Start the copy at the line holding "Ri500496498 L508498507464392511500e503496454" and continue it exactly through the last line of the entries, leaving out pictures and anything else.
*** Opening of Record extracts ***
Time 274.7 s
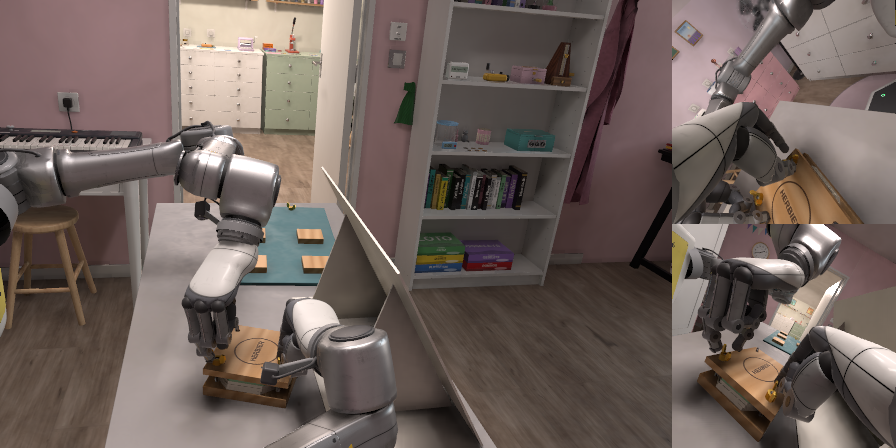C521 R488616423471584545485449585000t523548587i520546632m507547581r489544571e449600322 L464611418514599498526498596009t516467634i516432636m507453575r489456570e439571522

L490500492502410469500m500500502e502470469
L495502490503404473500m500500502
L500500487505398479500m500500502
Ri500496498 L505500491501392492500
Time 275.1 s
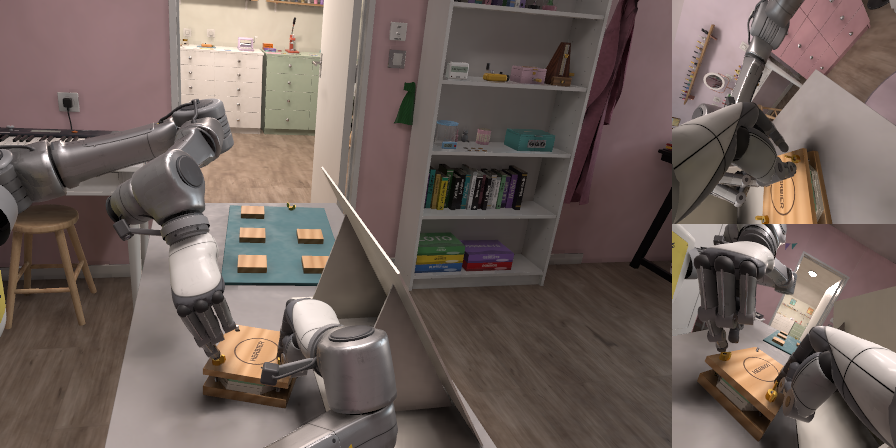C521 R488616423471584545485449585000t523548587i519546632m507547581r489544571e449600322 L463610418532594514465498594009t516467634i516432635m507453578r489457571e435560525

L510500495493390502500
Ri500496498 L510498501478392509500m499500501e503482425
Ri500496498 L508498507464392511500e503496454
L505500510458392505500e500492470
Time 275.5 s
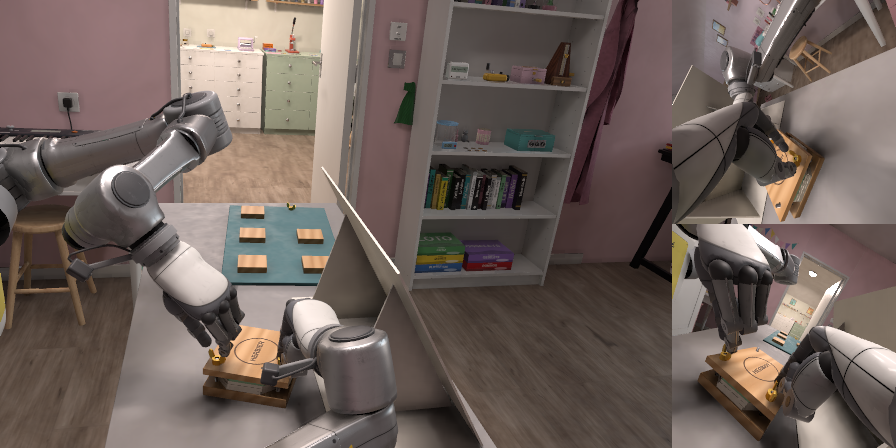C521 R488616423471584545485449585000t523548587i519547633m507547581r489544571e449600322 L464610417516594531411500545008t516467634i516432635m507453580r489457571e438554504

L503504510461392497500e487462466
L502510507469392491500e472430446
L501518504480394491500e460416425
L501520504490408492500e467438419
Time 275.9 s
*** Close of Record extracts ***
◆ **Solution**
Ri500496498 L508498507464392511500e503496454
L505500510458392505500e500492470
Time 275.5 s
C521 R488616423471584545485449585000t523548587i519547633m507547581r489544571e449600322 L464610417516594531411500545008t516467634i516432635m507453580r489457571e438554504

L503504510461392497500e487462466
L502510507469392491500e472430446
L501518504480394491500e460416425
L501520504490408492500e467438419
Time 275.9 s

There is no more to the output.